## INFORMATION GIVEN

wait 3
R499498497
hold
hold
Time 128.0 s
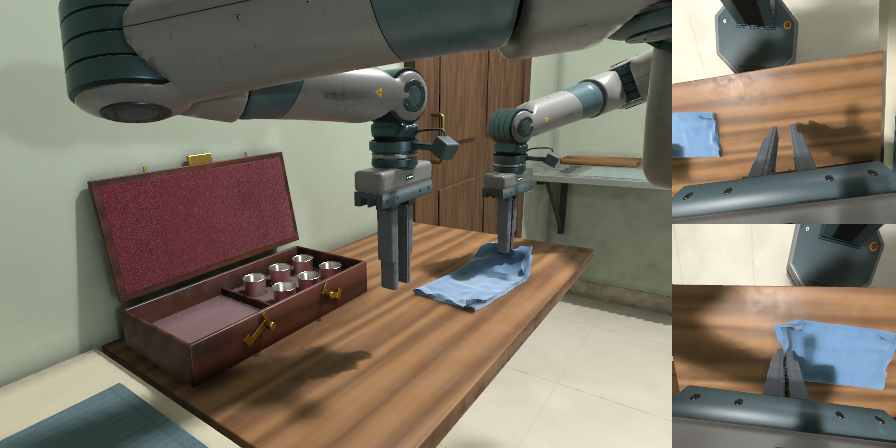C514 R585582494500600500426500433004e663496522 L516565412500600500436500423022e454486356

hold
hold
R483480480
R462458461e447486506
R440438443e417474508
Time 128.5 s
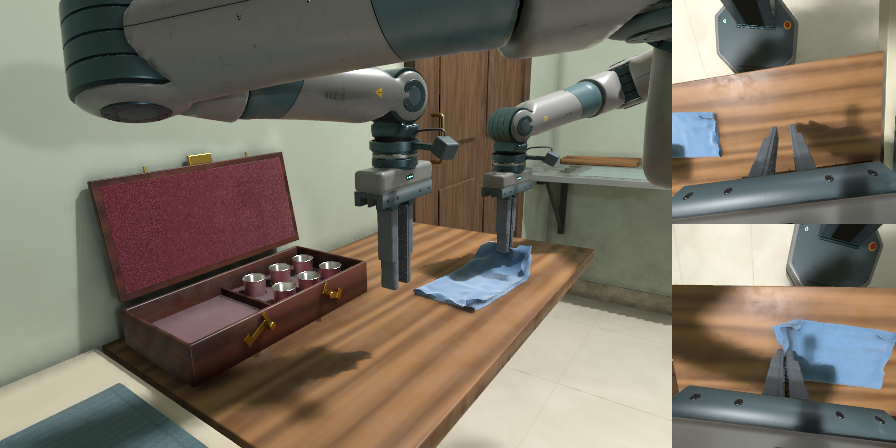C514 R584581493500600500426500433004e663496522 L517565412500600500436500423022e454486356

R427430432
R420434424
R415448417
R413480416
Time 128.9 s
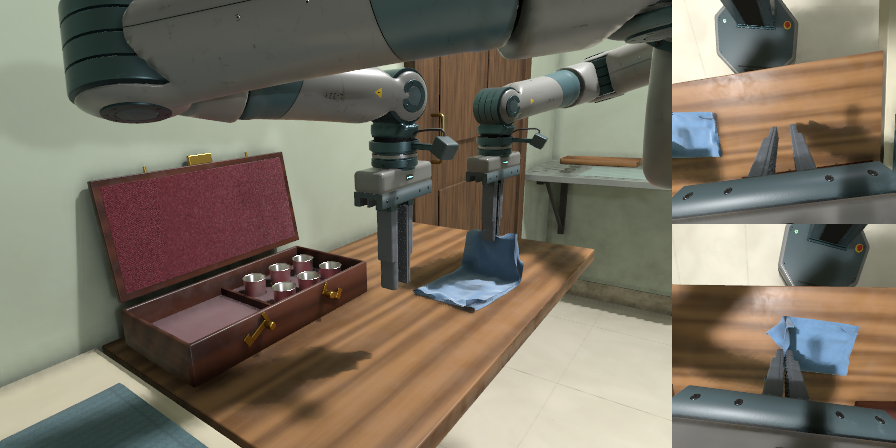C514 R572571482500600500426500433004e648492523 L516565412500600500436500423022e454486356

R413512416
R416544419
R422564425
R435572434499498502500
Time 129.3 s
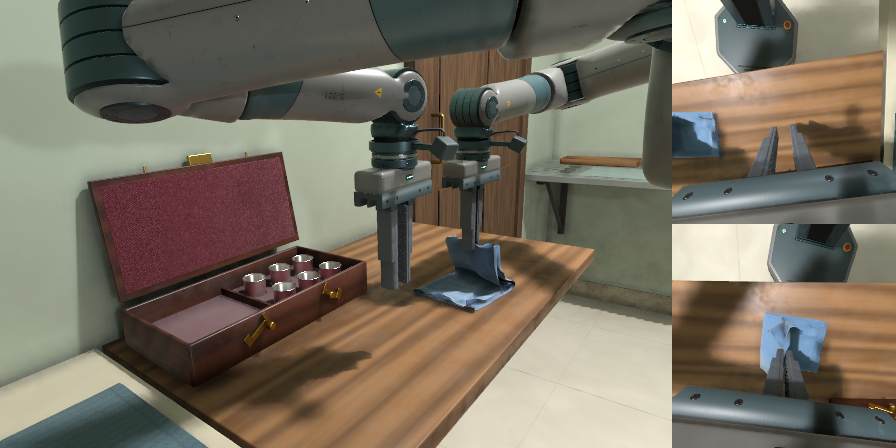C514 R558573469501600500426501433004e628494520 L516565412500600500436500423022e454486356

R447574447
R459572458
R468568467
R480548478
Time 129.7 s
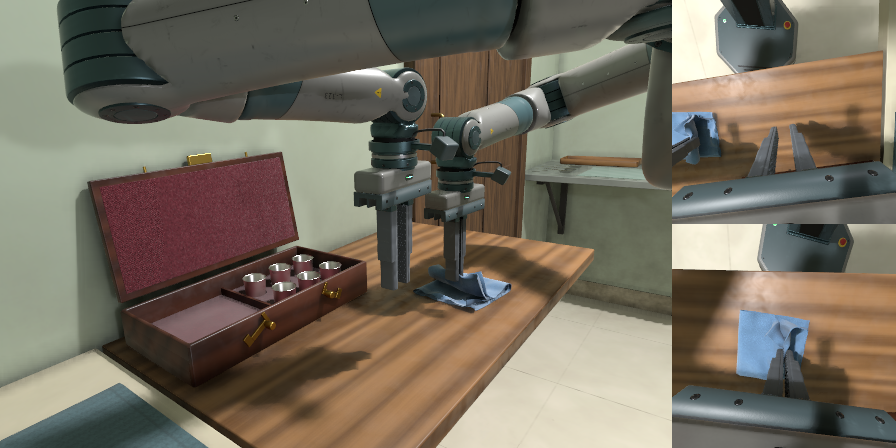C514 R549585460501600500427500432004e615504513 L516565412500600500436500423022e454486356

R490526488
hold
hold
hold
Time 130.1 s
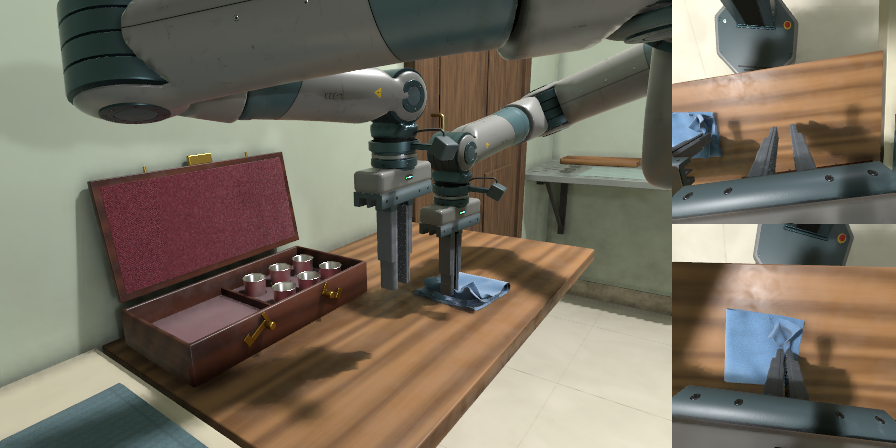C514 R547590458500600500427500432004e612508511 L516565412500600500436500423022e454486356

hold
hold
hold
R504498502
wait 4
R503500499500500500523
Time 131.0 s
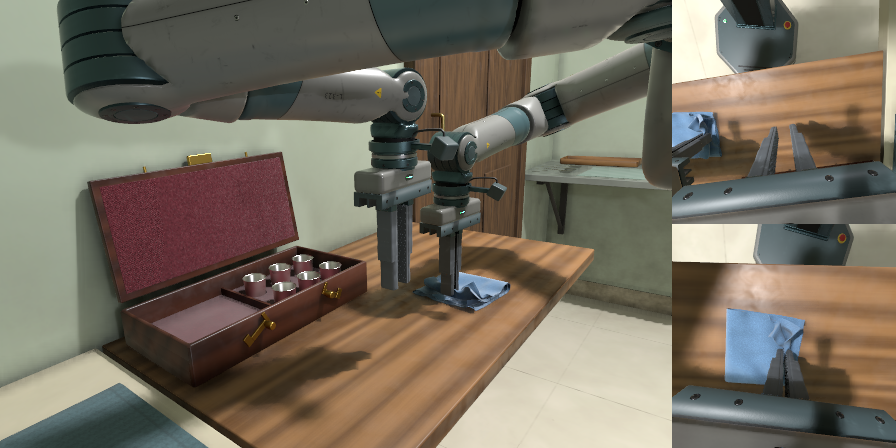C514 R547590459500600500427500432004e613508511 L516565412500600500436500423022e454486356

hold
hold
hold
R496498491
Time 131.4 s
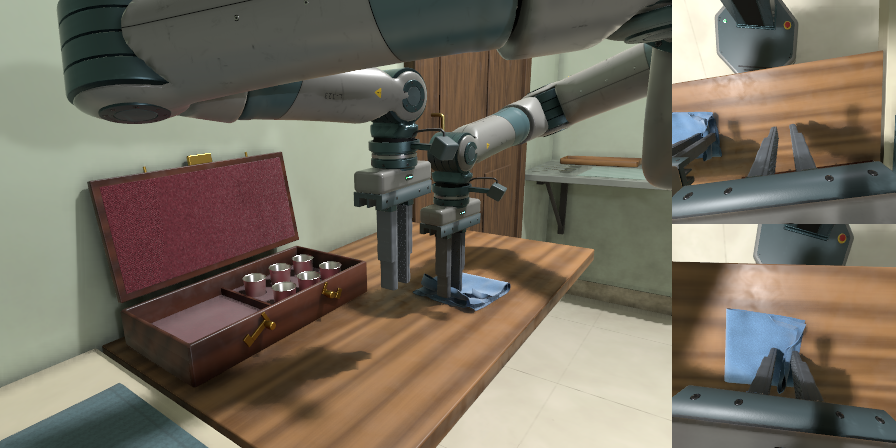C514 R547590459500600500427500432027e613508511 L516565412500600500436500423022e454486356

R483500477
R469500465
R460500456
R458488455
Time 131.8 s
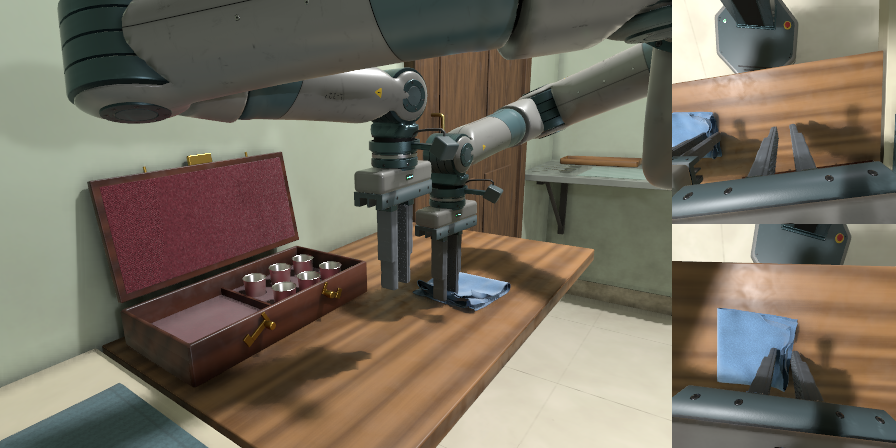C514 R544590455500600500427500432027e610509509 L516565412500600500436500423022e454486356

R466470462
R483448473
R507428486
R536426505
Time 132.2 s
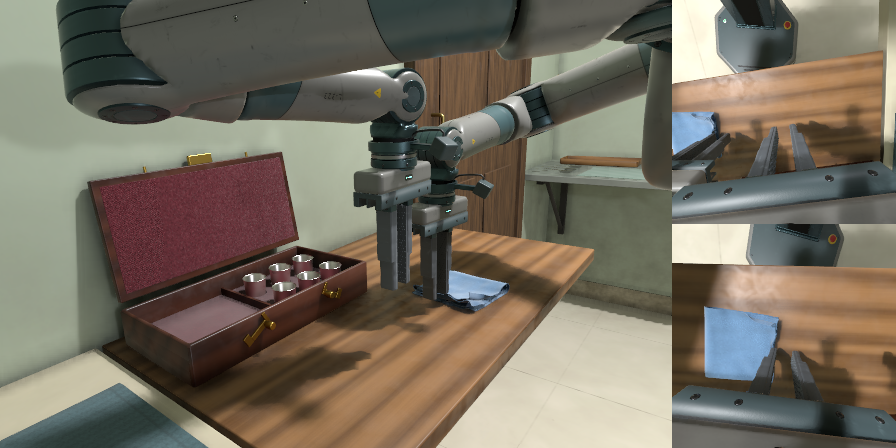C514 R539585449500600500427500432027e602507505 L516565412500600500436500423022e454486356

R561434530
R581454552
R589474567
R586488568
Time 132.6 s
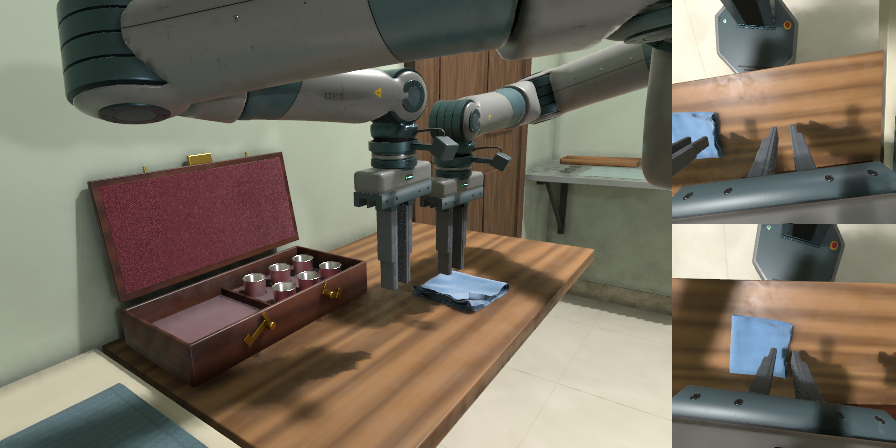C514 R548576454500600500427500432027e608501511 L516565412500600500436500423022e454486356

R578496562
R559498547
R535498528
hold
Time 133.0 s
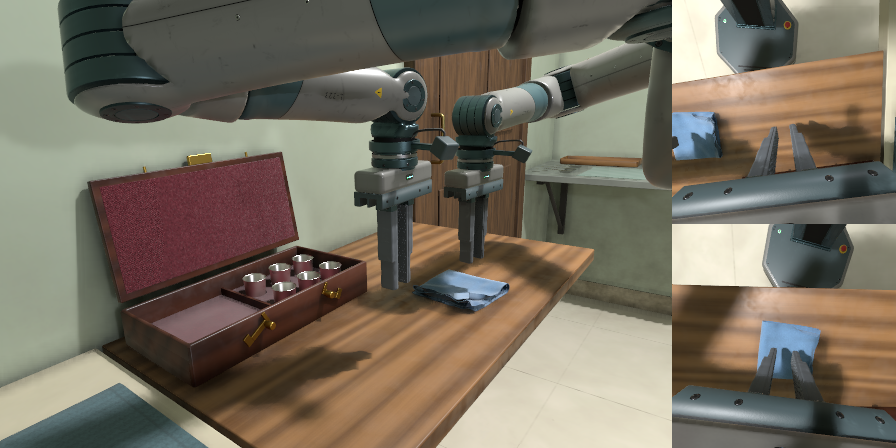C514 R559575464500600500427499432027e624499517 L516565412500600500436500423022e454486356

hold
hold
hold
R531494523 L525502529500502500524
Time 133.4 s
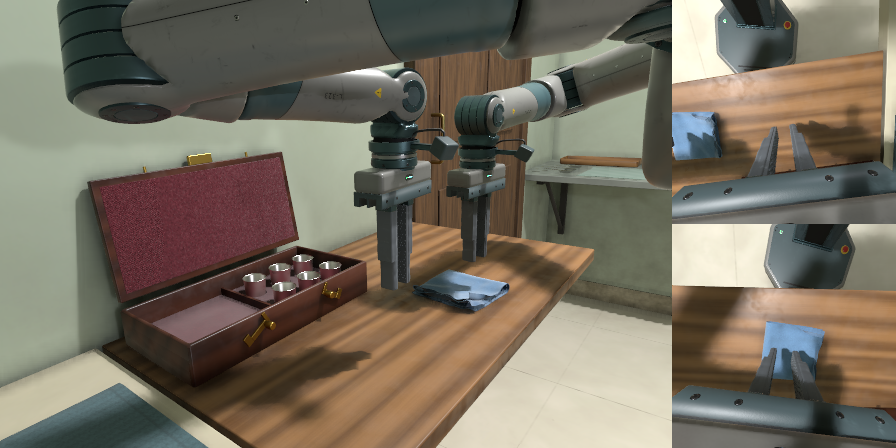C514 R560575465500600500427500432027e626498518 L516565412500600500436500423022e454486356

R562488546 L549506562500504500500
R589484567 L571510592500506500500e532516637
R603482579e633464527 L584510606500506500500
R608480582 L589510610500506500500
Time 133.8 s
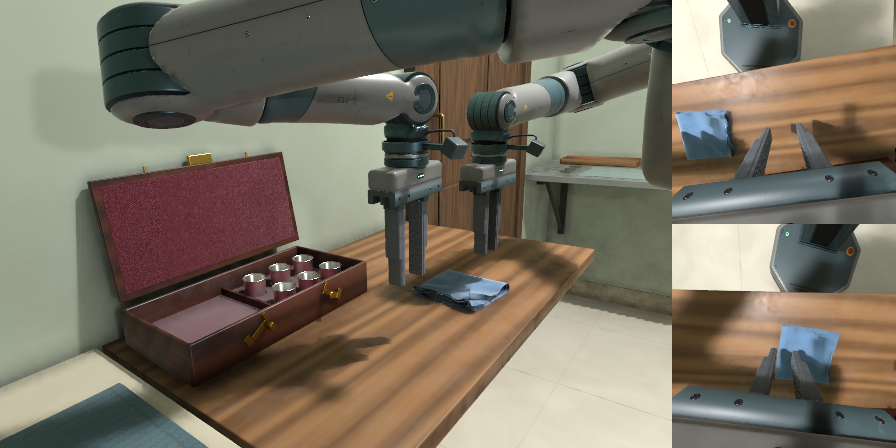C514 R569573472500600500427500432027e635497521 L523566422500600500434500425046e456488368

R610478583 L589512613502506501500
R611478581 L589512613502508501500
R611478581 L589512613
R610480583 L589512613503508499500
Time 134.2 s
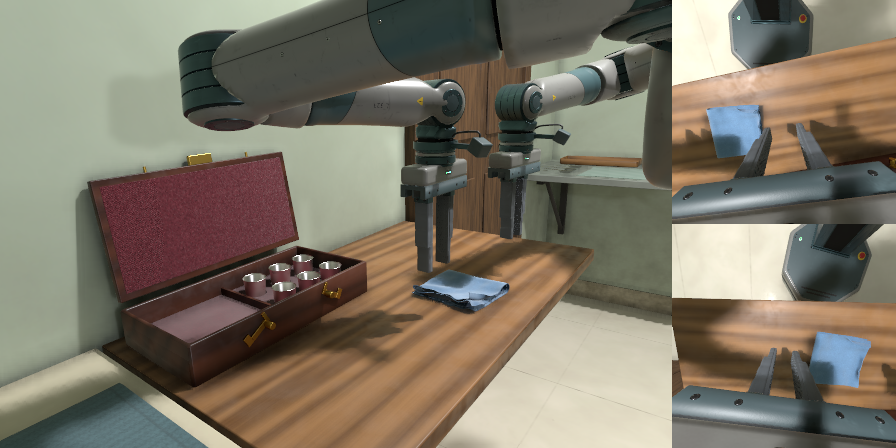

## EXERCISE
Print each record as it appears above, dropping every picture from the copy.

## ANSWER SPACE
wait 3
R499498497
hold
hold
Time 128.0 s
C514 R585582494500600500426500433004e663496522 L516565412500600500436500423022e454486356

hold
hold
R483480480
R462458461e447486506
R440438443e417474508
Time 128.5 s
C514 R584581493500600500426500433004e663496522 L517565412500600500436500423022e454486356

R427430432
R420434424
R415448417
R413480416
Time 128.9 s
C514 R572571482500600500426500433004e648492523 L516565412500600500436500423022e454486356

R413512416
R416544419
R422564425
R435572434499498502500
Time 129.3 s
C514 R558573469501600500426501433004e628494520 L516565412500600500436500423022e454486356

R447574447
R459572458
R468568467
R480548478
Time 129.7 s
C514 R549585460501600500427500432004e615504513 L516565412500600500436500423022e454486356

R490526488
hold
hold
hold
Time 130.1 s
C514 R547590458500600500427500432004e612508511 L516565412500600500436500423022e454486356

hold
hold
hold
R504498502
wait 4
R503500499500500500523
Time 131.0 s
C514 R547590459500600500427500432004e613508511 L516565412500600500436500423022e454486356

hold
hold
hold
R496498491
Time 131.4 s
C514 R547590459500600500427500432027e613508511 L516565412500600500436500423022e454486356

R483500477
R469500465
R460500456
R458488455
Time 131.8 s
C514 R544590455500600500427500432027e610509509 L516565412500600500436500423022e454486356

R466470462
R483448473
R507428486
R536426505
Time 132.2 s
C514 R539585449500600500427500432027e602507505 L516565412500600500436500423022e454486356

R561434530
R581454552
R589474567
R586488568
Time 132.6 s
C514 R548576454500600500427500432027e608501511 L516565412500600500436500423022e454486356

R578496562
R559498547
R535498528
hold
Time 133.0 s
C514 R559575464500600500427499432027e624499517 L516565412500600500436500423022e454486356

hold
hold
hold
R531494523 L525502529500502500524
Time 133.4 s
C514 R560575465500600500427500432027e626498518 L516565412500600500436500423022e454486356

R562488546 L549506562500504500500
R589484567 L571510592500506500500e532516637
R603482579e633464527 L584510606500506500500
R608480582 L589510610500506500500
Time 133.8 s
C514 R569573472500600500427500432027e635497521 L523566422500600500434500425046e456488368

R610478583 L589512613502506501500
R611478581 L589512613502508501500
R611478581 L589512613
R610480583 L589512613503508499500
Time 134.2 s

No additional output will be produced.